Response: Thank you for bringing this to our attention. We have added a detailed memory footprint analysis in Appendix D. On average, our models have approximately 250K parameters across all five LRA tasks, achieving a 2.4× reduction compared to the 600K parameters of the baseline transformer architecture. For the 35-category Speech command dataset, our model consists of 627K parameters compared to 1.69M parameters in SpikingLMUFormer.
Comment 6
The benefits of stochasticity? Would there be better or more consistent performance if probabilistic spike sampling is replaced by spike firing at a fixed or learnable threshold?
Response: This is an insightful question. The primary benefit of stochasticity that we leverage in our model is that it enables parallelizable training and inference without any significant overhead. We implemented a version of our model using conventional LIF neurons to conduct an ablation study. The experimental setup mirrors the one outlined in Section 4.1 for the ps-MNIST dataset and both the models have similar number of parameters. Having trained both the models till convergence of validation loss (for 100 epochs), the LIF-based approach achieves a test accuracy of 97.7% on ps-MNIST, compared to 98.4% attained by our stochastic model.
Notably, our model also significantly outperforms the LIF-based approach in training and inference efficiency. Training one epoch (batch size 64) takes approximately 1.5 minutes with our model, compared to 6.1 minutes for the LIF-based variant on the ps-MNIST dataset. Similarly, inference on the test set requires only 9 seconds for our model versus 17 seconds for the LIF-based approach. This difference stems primarily from the sequential processing bottleneck inherent in LIF-based models, which also depends on Backpropagation Through Time (BPTT) for training. In contrast, our framework leverages a parallelizable architecture, enabling efficient single-pass training with standard backpropagation.
All experiments were conducted on an Nvidia RTX A5000 GPU with 24GB of memory, as specified in Section 4.This comparison with conventional LIF neurons has been included in the Ablation Studies section (Section 4.1.2), specifically in lines 459–470.
Comment 7
How can the network be trained with the removal of the surrogate gradient (Table 5)?
Response: This is a great question. While most complex datasets in the LRA benchmark did not train without the surrogate gradient (as stated in Section 4.1.2), we were able to successfully train the LRA Text dataset using a technique where we pass the backpropagating gradient when the neuron spikes (i.e., when the output is 1), and pass 0 when it does not spike. This approach was implemented in PyTorch using a custom autograd function. We have now included this method in the Additional Experimental Results section in the Appendix for reference.

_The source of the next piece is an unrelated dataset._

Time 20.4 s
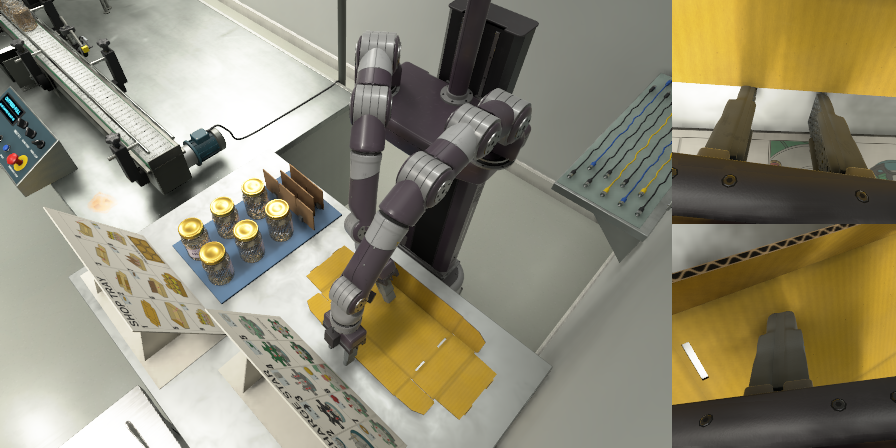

References: [1] Zeyu Liu, Gourav Datta, Anni Li, and Peter Anthony Beerel. LMUFormer: Low Complexity Yet Powerful Spiking Model With Legendre Memory Units. ICLR. 2024. [2] Alexandre Bittar and Philip N Garner. A surrogate gradient spiking baseline for speech command recognition. Frontiers in Neuroscience. 2022. [3] Timcheck, Jonathan, Sumit Bam Shrestha, Daniel Ben Dayan Rubin, Adam Kupryjanow, Garrick Orchard, Lukasz Pindor, Timothy Shea, and Mike Davies. "The Intel neuromorphic DNS challenge." Neuromorphic Computing and Engineering 3, no. 3 (2023): 034005.
Thank you for your review and comments. In light of the revisions that we have now made in response to your comments, we kindly request that you reconsider your rating. We are happy to address any further feedback you may have.
Thank you for your thoughtful and constructive feedback. We have carefully revised our paper based on your suggestions. As the discussion period is coming to a close, we kindly request that you reconsider your rating in light of these updates. Please let us know if you have any additional feedback—we would be happy to address it.
Thank you for your valuable feedback, which has been carefully incorporated into our paper. As the discussion period draws to a close, we kindly request you to reconsider your rating, taking these updates into consideration. If you have any further suggestions or comments, we would be delighted to address them.
Thank you for your insightful suggestions. We have updated our paper to include the suggested clarifications and additional experimental results. As the discussion period is nearing its end, we kindly request you to reconsider your rating in light of these updates. If you have any further suggestions or comments, we would be more than happy to address them.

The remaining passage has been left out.